Elephants are endangered because of money, so I guess when you think about it, Fortune Magazine is a perfect place to advertise their plight. Perhaps someone will be inspired to write an article about the economics of elephant ivory trading on the illegal commodities market. As the population of animals continues to decline, I would think the value of their ivory will increase, which seems like simple supply and demand economics. And when elephants are finally extinct and the ivory can no longer be obtained, I wonder if the value of ivory will seem trivial compared to the value of seeing a live elephant.

Friday, August 15, 2014

The Toronto Zoo - A Grand Opening Remembered



When the Metro Toronto Zoo opened its 710 acre “zoogeographic” zoo on August 15th, 1974 it was, I believe, ahead of its time.

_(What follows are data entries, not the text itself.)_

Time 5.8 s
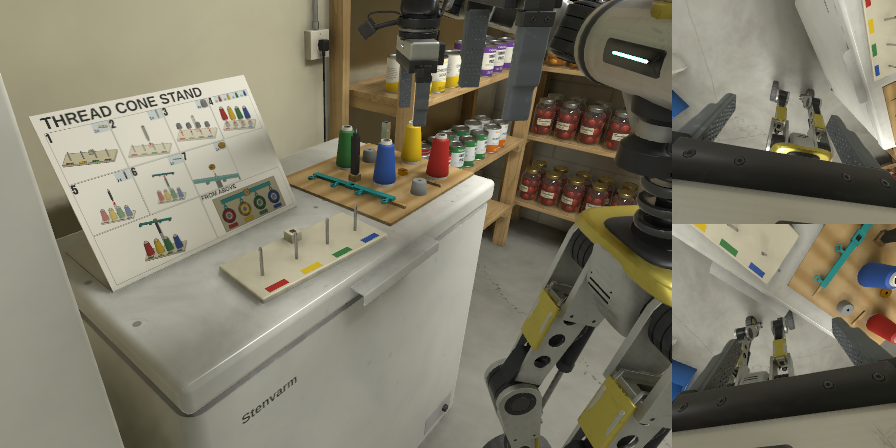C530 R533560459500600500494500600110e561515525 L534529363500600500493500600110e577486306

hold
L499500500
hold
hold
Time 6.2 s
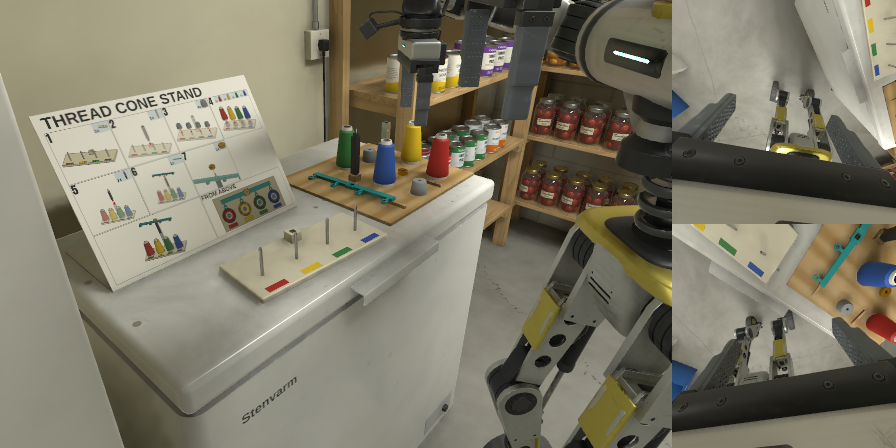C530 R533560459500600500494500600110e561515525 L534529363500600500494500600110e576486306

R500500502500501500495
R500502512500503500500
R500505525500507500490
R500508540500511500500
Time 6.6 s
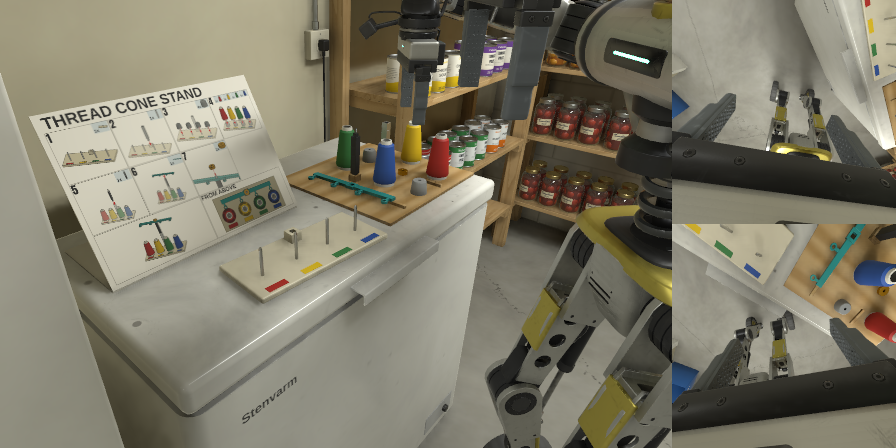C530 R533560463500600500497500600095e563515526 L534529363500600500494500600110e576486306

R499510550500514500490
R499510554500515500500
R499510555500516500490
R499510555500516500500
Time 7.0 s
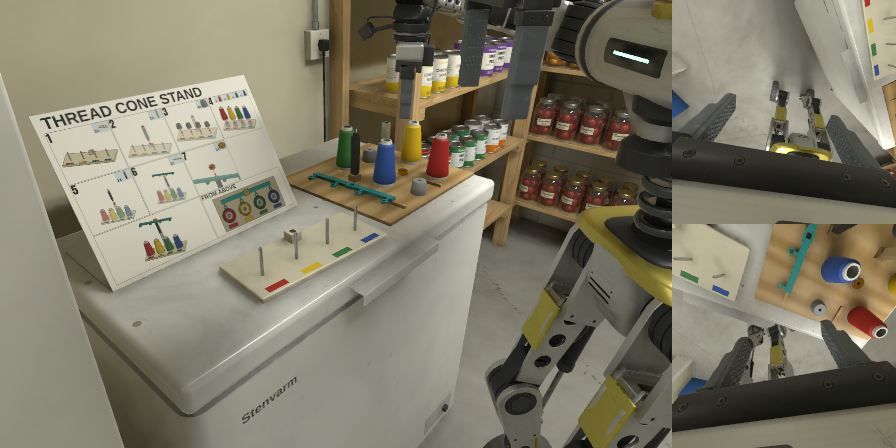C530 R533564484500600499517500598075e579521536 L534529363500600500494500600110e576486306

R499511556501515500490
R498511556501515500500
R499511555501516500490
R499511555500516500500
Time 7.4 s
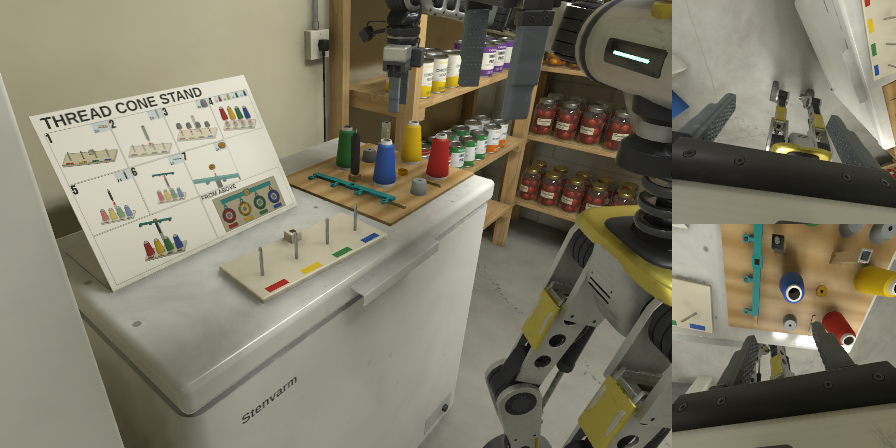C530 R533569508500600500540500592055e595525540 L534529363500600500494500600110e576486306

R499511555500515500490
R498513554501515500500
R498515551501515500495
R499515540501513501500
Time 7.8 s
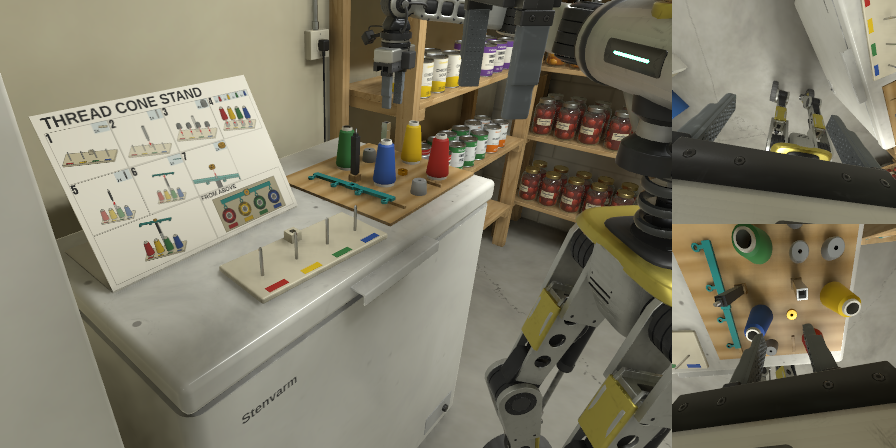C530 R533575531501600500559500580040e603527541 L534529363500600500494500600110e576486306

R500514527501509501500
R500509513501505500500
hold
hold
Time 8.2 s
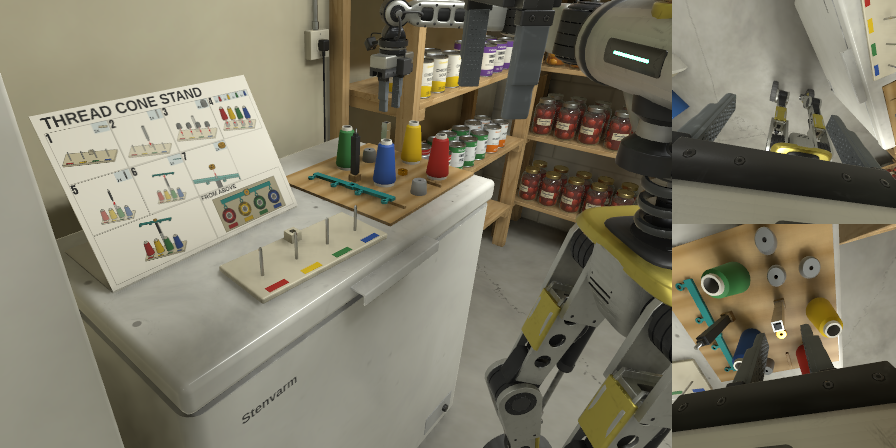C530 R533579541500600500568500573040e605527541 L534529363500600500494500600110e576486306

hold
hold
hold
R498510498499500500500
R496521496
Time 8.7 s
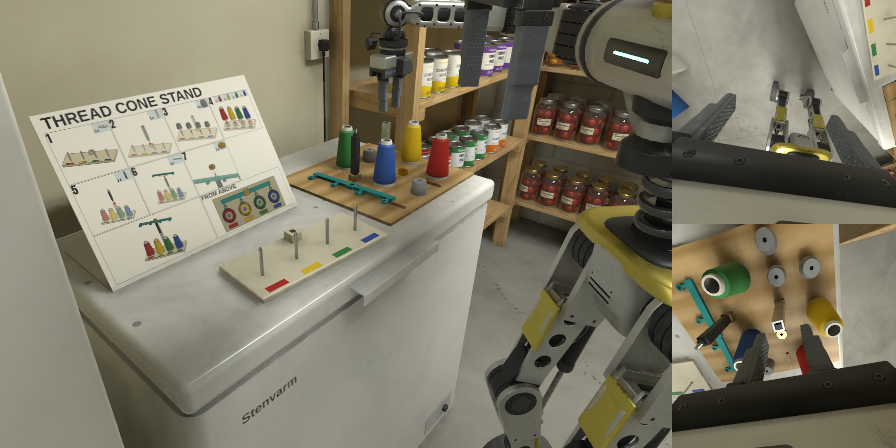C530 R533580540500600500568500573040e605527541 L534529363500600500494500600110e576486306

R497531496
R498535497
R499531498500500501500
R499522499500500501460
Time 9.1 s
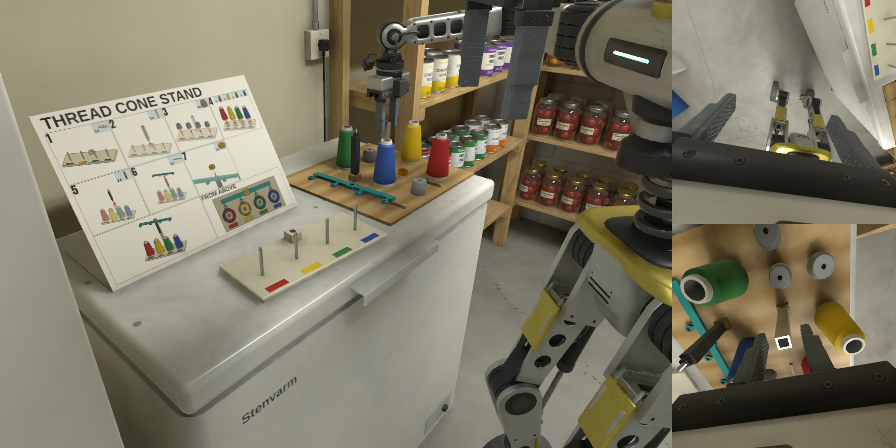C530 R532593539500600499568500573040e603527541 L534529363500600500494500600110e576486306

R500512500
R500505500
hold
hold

No other zoo took the zoogeographic theme (organized around groups of animals from the same parts of the world) to the level of the Toronto Zoo. Its huge continental areas of Indomalaya, Africa, the Americas, and Eurasia had sprawling, outdoor animal exhibits and each area had an indoor pavilion that was a combination zoo, aquarium, museum, and botanical garden. It would be another ten years before other zoos began to catch up, with the opening of large indoor facilities like the Bronx Zoo’s Jungle World.

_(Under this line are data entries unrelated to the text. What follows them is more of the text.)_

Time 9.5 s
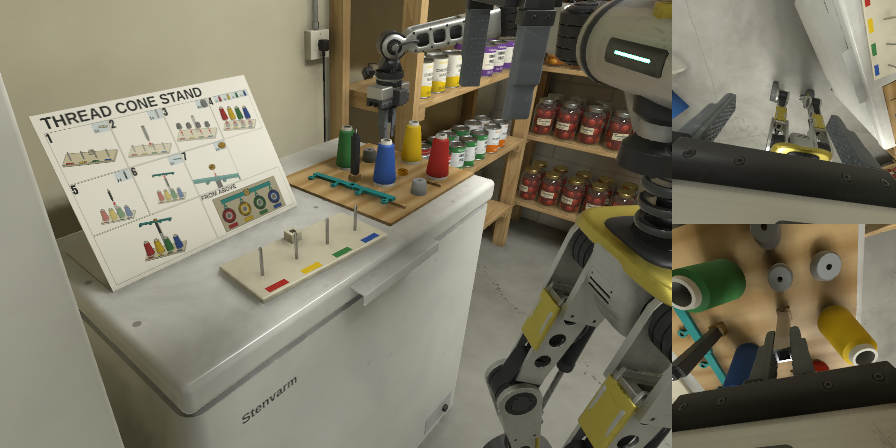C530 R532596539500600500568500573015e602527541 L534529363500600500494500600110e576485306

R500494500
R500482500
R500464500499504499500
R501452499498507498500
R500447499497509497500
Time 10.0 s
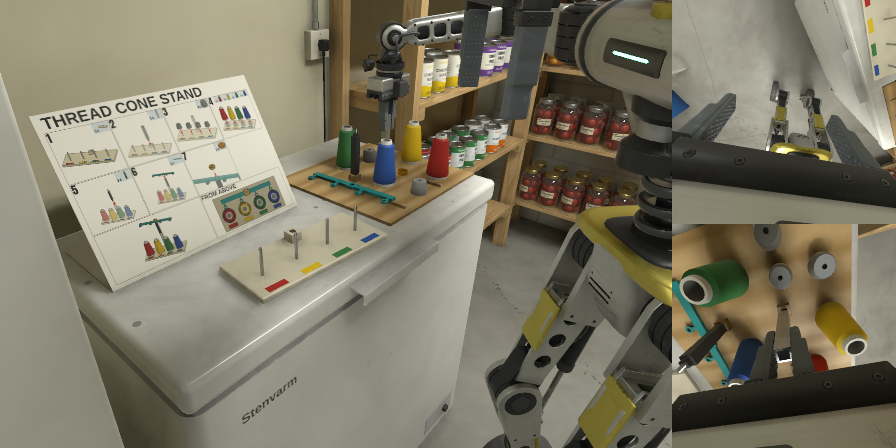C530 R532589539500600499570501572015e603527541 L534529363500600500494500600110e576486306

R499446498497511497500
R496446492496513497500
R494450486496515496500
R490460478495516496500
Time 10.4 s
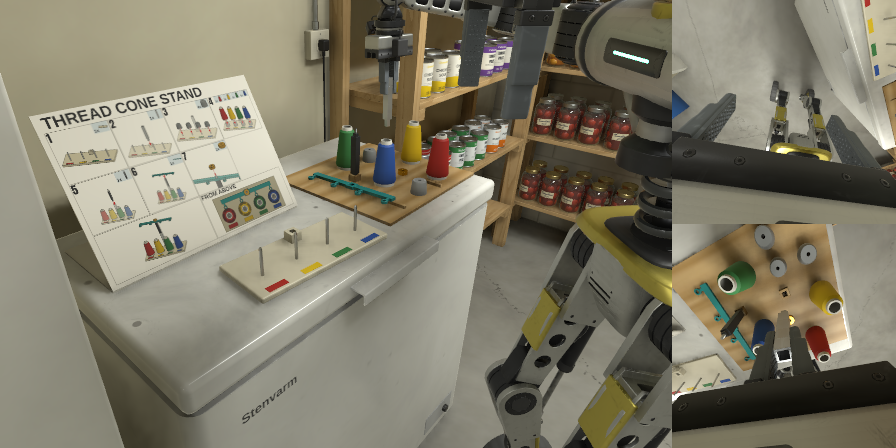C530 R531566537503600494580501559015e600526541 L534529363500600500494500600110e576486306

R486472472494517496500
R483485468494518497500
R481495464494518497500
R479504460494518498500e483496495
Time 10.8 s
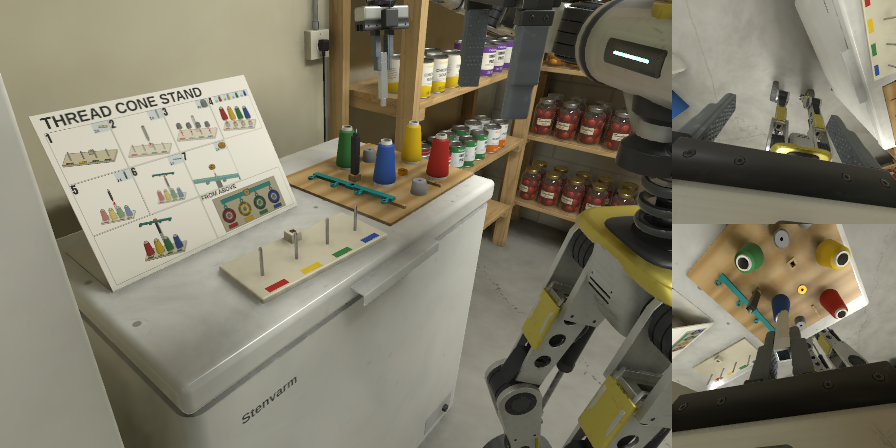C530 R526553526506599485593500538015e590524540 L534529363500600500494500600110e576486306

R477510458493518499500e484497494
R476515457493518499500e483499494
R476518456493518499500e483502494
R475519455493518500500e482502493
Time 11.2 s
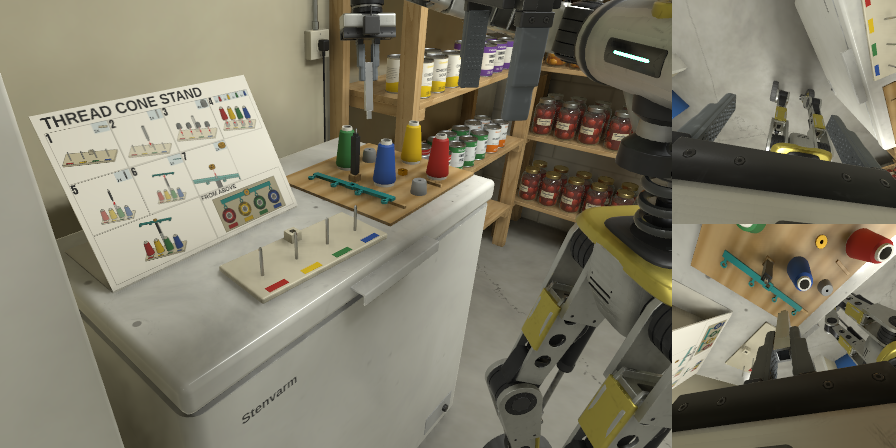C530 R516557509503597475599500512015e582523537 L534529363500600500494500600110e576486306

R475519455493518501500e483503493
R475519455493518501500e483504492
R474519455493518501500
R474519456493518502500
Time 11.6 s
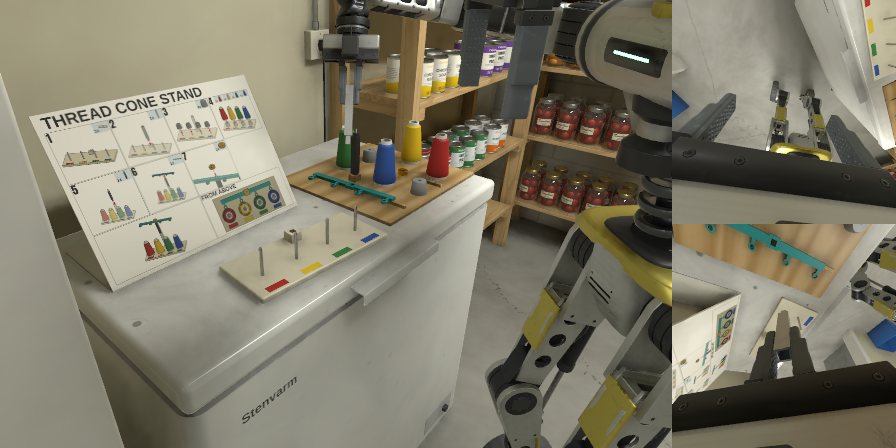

I had been working there for nearly a year when the Toronto Zoo opened, and I have long been puzzled about why I have no recollection of the opening celebration. It was the day we had all been working toward and, yet, it is as though I was never there. Then, as I looked back on my diary and notes, it hit me. I was too busy working.

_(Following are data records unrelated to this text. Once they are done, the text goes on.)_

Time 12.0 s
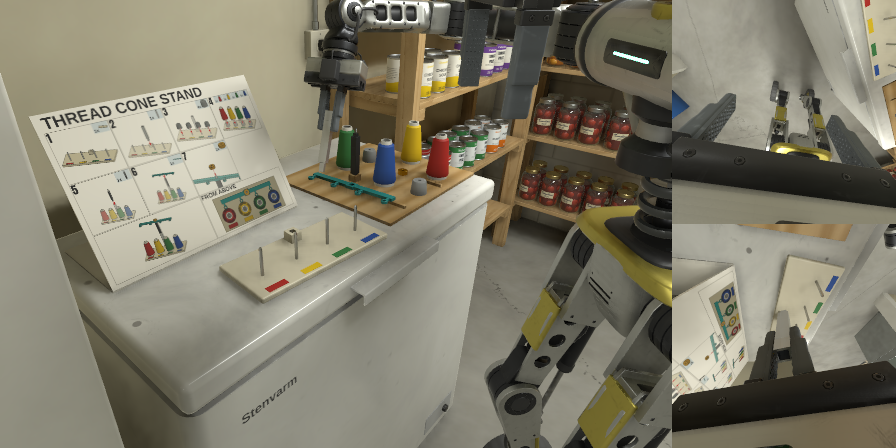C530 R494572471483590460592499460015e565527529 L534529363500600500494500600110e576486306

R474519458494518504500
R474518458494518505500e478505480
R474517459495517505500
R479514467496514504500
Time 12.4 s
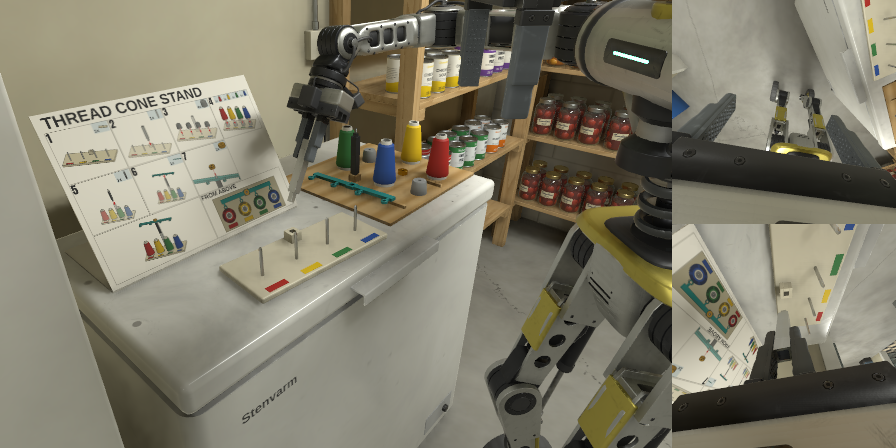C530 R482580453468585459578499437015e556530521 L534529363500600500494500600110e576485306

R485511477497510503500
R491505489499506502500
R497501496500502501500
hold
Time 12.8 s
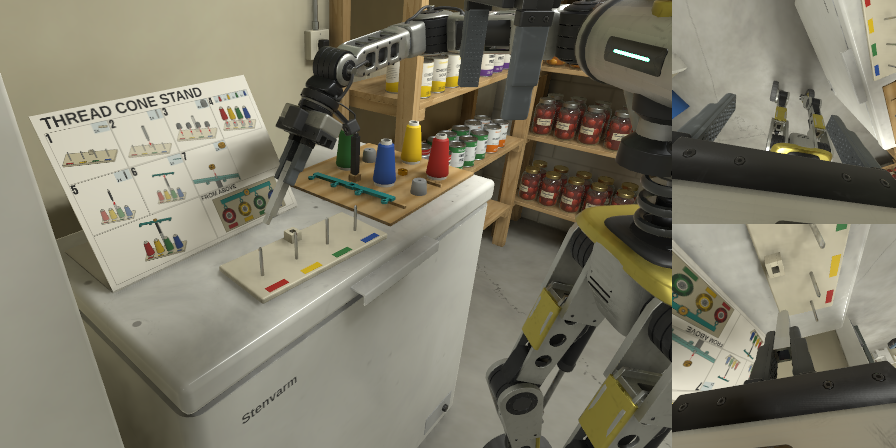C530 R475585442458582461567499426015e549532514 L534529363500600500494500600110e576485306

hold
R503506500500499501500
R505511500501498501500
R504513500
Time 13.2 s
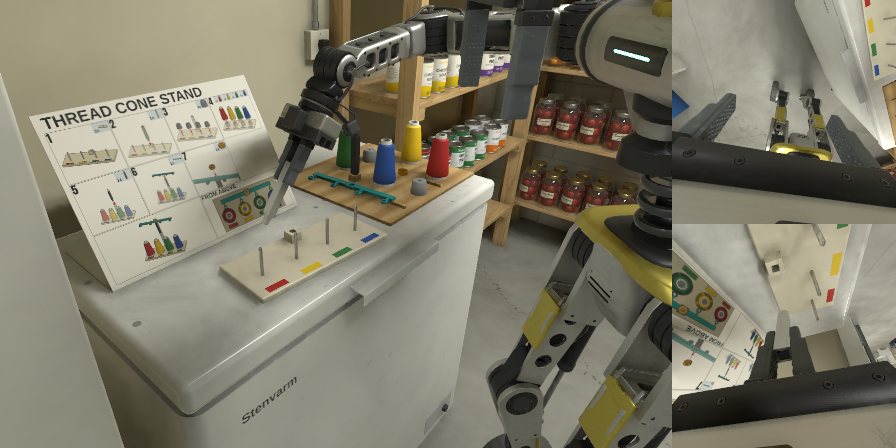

In the days leading up to the grand opening, I was a senior keeper in the Americas section of the zoo. This included an indoor pavilion, a large polar bear complex with underwater viewing, and a South America paddock. The pavilion was largely underground and it held the most diverse collection of animals a senior zookeeper could be expected to care for, including mammals (beavers, otters, cacomistle), birds (band-tailed pigeons, native song birds, waterfowl), reptiles (alligators, rattlesnakes), and fishes. In the days and weeks leading up to opening, and especially on opening day itself, we were frantically preparing exhibits and receiving animals.
The fish had been in their tanks for a month or so, but most of the animals we were receiving had been quarantined and stockpiled at barns and holding facilities all over the region. On July 17th, we received 1.1 (1 male and 1 female) cacomistles from the Claremont barn and 4.2 armadillos from the south service building. On the 19th, it was a Mississauga rattlesnake that was donated and four alligators from Toronto’s soon-to-close Riverdale Zoo. On the 23rd, we received two band-tailed pigeons and on the 29th, one opossum and three young alligators from Riverdale. On July 31st, we received a large alligator from Riverdale, a jaguarondi from Claremont, three skunks, fourteen quail of three different species from Kirkham’s barn, two fox snakes, seven box turtles, and a diamond-backed terrapin. The next day, on August 1st, we received a huge alligator, eighteen song birds, and an otter. We were scrambling to get animals introduced to their new accommodations and to each other. And when opening day came and went, our challenges continued with one day running into the next. It was, I am told, quite an event those forty years ago – and I was there. I just wish I had seen it!